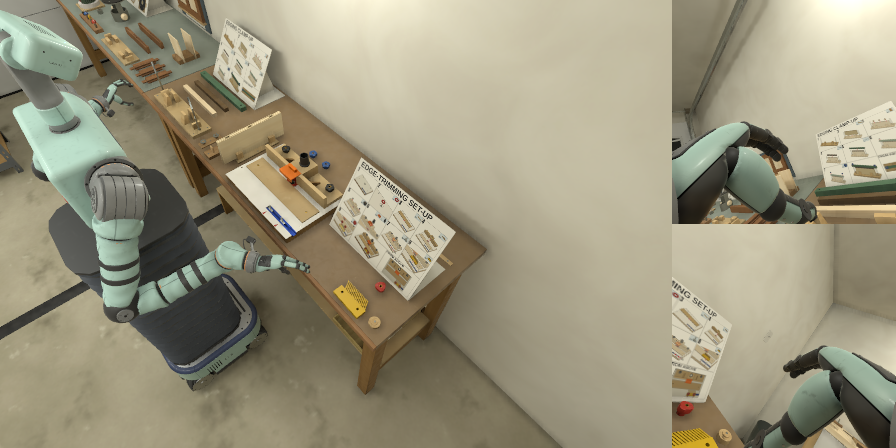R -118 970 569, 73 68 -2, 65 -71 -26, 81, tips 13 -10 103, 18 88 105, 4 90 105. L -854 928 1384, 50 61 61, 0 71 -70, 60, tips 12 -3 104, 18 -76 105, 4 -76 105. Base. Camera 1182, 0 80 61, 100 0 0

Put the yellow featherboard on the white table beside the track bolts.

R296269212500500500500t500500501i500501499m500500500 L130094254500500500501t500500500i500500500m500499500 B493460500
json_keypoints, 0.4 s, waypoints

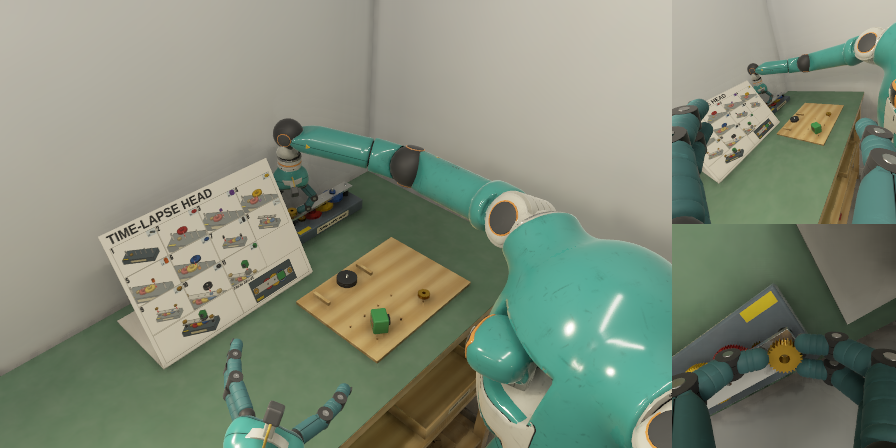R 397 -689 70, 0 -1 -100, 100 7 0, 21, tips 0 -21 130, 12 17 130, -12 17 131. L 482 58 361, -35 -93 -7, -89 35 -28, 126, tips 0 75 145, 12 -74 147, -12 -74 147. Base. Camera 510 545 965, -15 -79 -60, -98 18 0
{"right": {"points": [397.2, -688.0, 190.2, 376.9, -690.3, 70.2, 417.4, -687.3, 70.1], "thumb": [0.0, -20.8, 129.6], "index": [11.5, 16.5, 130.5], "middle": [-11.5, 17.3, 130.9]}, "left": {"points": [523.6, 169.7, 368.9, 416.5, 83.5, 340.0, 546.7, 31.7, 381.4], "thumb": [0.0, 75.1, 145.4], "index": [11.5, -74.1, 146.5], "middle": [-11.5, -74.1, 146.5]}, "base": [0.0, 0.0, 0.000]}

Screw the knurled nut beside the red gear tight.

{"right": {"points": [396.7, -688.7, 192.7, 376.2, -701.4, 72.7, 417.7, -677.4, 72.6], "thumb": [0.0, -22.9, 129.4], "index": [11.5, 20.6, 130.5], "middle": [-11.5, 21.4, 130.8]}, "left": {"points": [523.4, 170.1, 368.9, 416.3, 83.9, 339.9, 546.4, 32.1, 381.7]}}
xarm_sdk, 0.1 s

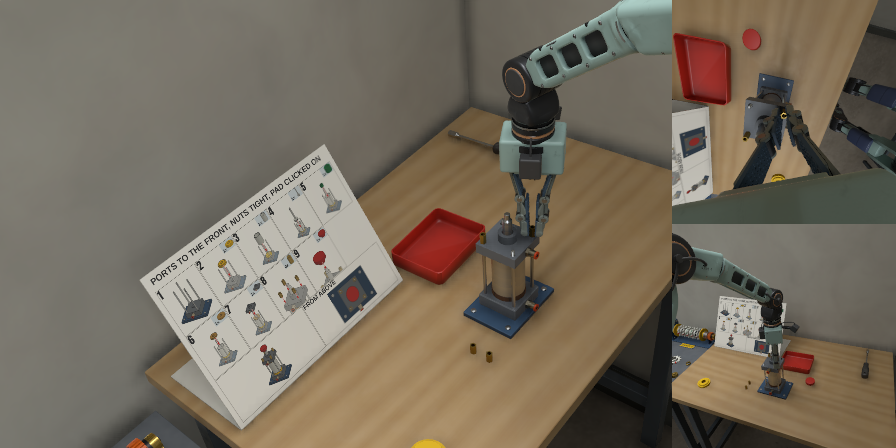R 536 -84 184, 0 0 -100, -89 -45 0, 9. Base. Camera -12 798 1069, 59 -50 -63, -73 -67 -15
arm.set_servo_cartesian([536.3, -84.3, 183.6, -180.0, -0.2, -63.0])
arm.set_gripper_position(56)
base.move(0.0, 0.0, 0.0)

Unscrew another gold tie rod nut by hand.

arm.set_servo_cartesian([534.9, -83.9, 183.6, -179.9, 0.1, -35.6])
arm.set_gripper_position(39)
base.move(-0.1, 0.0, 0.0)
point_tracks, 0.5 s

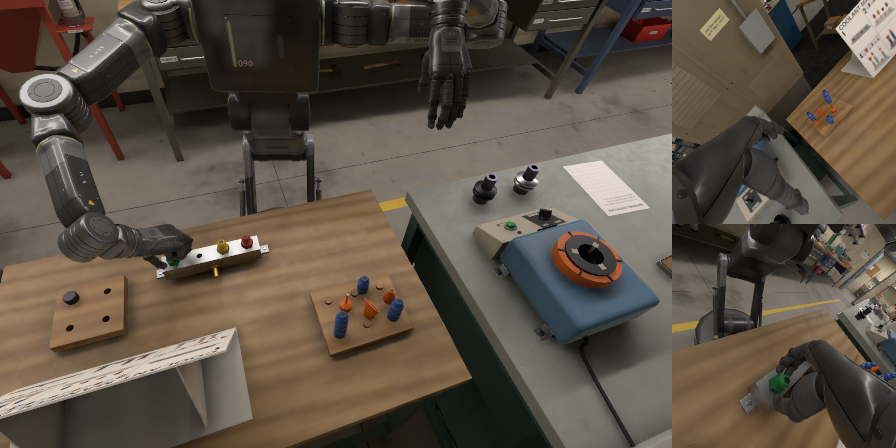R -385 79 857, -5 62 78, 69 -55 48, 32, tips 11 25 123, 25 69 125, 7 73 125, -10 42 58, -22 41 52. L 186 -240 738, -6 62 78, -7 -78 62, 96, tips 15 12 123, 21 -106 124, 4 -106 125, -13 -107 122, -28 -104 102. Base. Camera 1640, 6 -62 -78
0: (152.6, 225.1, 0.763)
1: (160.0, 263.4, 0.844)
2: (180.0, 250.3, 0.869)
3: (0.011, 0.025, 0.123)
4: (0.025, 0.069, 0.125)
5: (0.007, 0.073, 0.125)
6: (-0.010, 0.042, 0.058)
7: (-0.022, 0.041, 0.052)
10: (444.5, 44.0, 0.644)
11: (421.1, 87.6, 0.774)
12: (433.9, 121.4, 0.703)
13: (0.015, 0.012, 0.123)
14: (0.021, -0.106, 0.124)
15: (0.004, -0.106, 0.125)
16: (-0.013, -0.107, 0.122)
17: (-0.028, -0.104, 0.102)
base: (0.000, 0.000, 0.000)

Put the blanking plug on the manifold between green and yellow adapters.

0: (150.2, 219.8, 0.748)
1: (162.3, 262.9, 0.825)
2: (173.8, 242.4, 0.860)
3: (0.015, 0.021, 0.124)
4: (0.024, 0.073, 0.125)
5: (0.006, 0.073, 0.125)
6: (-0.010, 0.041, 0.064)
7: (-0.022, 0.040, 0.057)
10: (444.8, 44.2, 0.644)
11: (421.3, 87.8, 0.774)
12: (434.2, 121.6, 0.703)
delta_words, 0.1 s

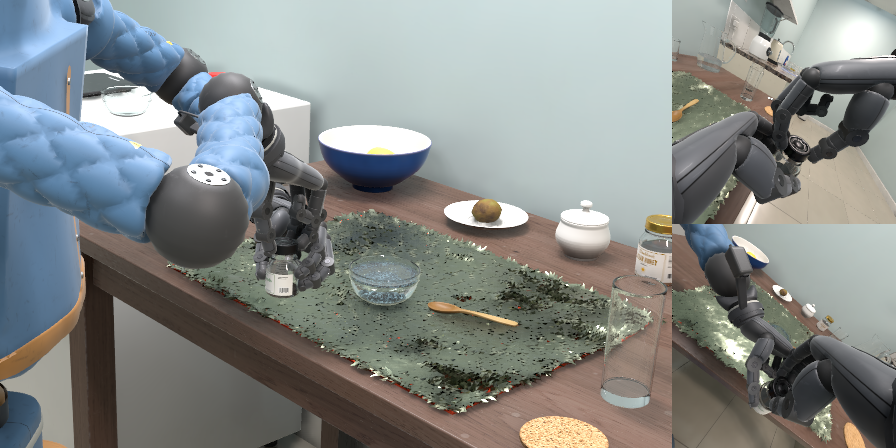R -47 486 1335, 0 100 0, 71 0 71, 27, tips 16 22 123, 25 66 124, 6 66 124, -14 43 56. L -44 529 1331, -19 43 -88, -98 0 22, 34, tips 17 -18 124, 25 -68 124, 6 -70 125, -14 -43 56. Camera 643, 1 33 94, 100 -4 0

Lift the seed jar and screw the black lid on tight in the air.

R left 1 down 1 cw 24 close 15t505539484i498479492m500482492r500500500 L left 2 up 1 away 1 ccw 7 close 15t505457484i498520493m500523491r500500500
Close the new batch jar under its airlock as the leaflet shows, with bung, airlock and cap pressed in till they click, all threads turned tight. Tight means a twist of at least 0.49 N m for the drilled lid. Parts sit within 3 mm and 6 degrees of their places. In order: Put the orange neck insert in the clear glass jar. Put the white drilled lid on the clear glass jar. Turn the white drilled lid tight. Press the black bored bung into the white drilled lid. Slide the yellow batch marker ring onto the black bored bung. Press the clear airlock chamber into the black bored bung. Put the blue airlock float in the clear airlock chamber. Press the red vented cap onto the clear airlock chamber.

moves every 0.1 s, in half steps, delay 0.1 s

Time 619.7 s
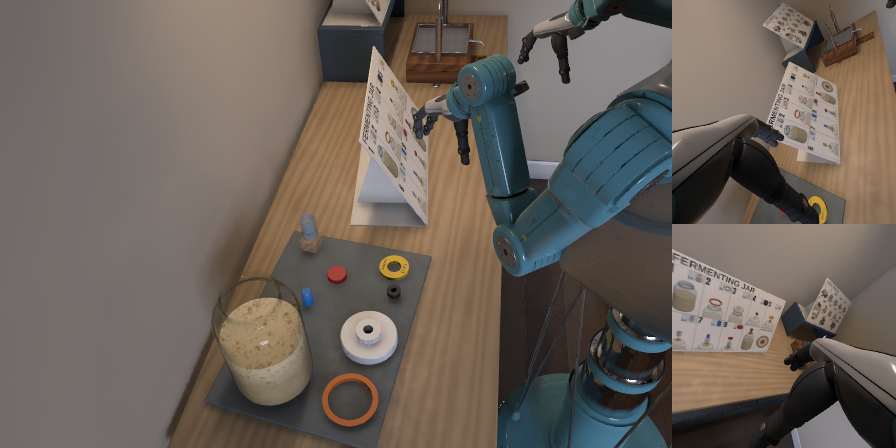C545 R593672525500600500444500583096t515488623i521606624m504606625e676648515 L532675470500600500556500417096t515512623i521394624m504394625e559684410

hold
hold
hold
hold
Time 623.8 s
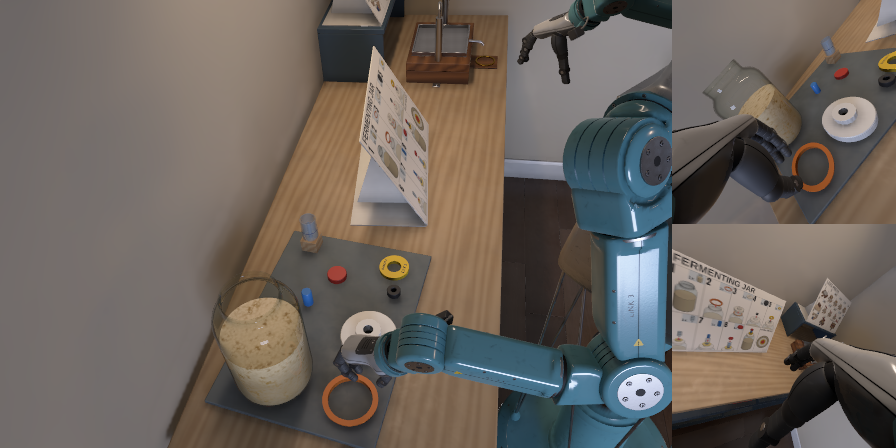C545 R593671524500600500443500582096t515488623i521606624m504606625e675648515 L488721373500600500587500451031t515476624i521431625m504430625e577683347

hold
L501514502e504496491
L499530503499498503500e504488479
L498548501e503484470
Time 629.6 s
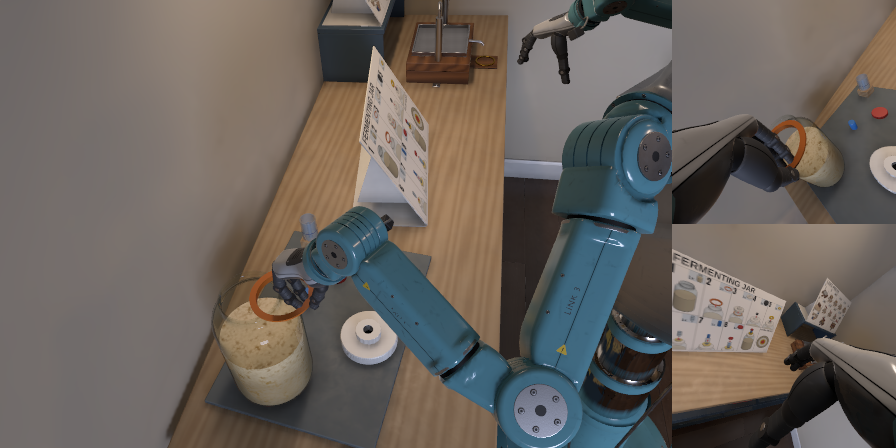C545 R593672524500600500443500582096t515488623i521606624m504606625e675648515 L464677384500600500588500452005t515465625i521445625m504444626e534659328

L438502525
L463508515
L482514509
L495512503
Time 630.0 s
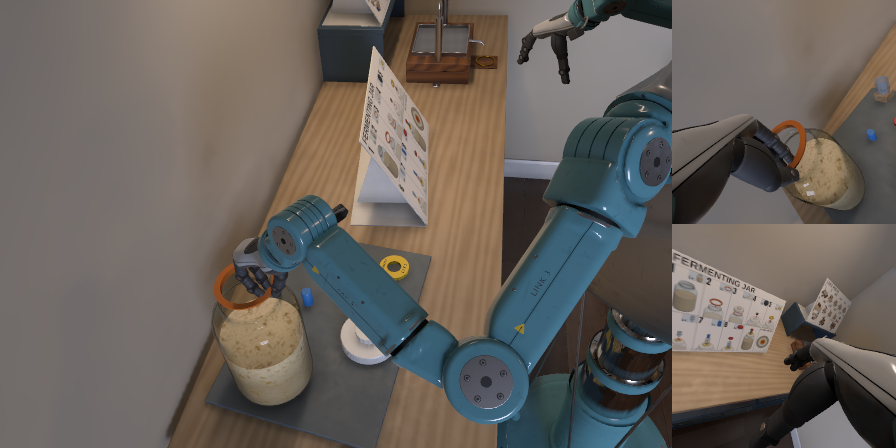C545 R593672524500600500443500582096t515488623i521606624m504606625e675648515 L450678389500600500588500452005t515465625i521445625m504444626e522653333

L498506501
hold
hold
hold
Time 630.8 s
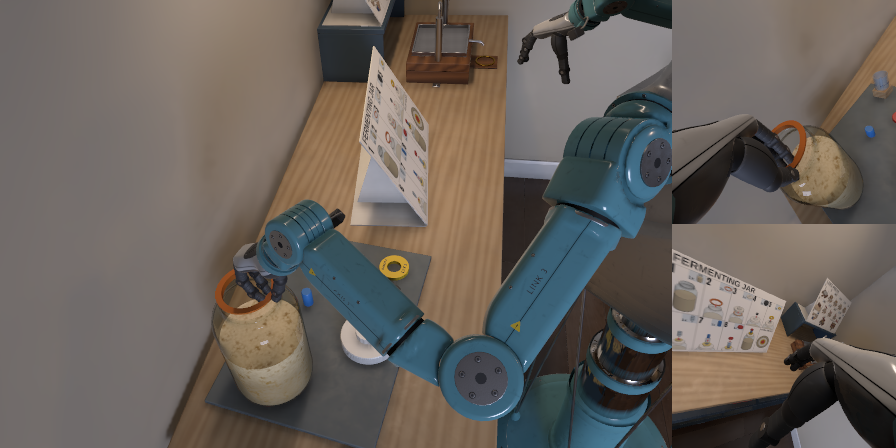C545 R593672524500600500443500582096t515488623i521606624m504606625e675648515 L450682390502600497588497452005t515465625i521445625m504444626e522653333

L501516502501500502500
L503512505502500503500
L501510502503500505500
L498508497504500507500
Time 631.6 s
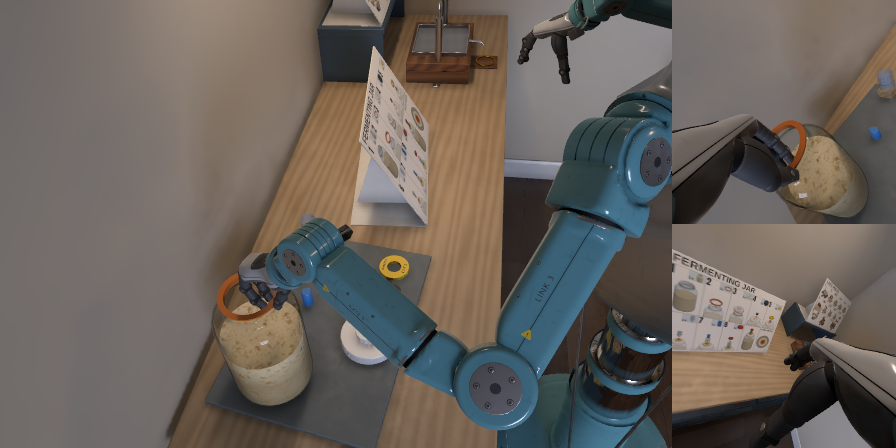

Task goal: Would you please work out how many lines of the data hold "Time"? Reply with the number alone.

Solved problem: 6